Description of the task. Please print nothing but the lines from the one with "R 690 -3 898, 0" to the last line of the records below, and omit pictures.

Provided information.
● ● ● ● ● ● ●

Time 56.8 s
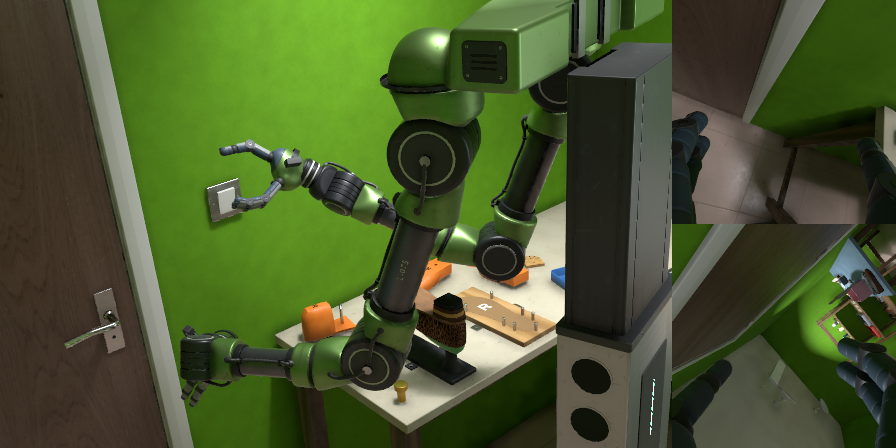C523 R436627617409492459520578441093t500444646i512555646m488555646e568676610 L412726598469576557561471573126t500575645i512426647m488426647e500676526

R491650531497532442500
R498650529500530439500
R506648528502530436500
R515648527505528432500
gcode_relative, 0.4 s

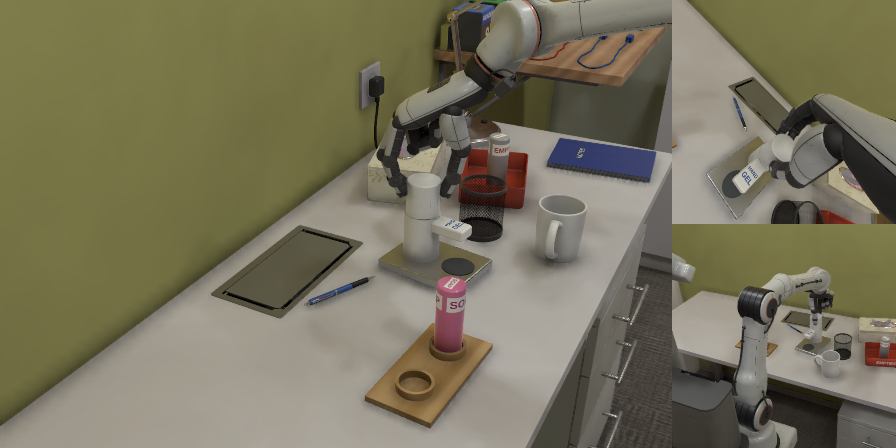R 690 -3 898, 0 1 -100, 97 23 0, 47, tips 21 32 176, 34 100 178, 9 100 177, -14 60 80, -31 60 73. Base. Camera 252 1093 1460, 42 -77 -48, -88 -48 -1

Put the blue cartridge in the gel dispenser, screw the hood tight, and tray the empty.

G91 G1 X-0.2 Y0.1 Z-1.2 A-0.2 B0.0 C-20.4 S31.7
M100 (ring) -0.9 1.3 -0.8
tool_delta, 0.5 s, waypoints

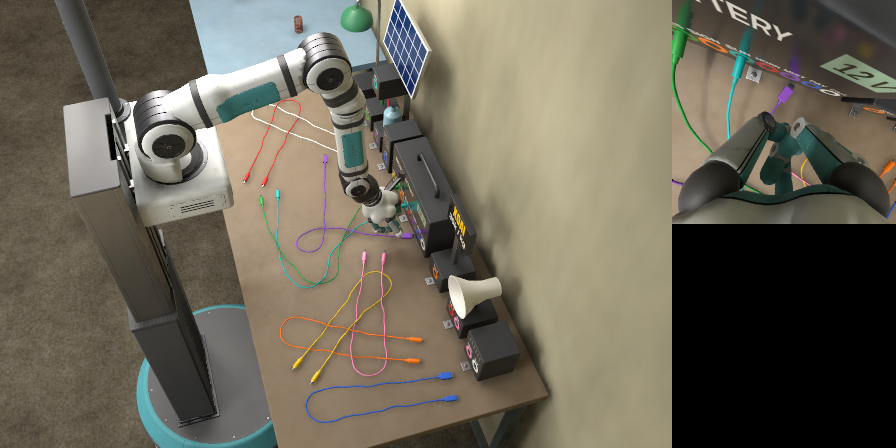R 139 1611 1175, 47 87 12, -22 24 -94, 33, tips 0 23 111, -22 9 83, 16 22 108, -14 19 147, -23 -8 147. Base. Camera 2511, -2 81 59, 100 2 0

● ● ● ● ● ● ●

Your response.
R 690 -3 898, 0 1 -100, 97 23 0, 47, tips 21 32 176, 34 100 178, 9 100 177, -14 60 80, -31 60 73. Base. Camera 252 1093 1460, 42 -77 -48, -88 -48 -1

Put the blue cartridge in the gel dispenser, screw the hood tight, and tray the empty.

G91 G1 X-0.2 Y0.1 Z-1.2 A-0.2 B0.0 C-20.4 S31.7
M100 (ring) -0.9 1.3 -0.8
tool_delta, 0.5 s, waypoints

R 139 1611 1175, 47 87 12, -22 24 -94, 33, tips 0 23 111, -22 9 83, 16 22 108, -14 19 147, -23 -8 147. Base. Camera 2511, -2 81 59, 100 2 0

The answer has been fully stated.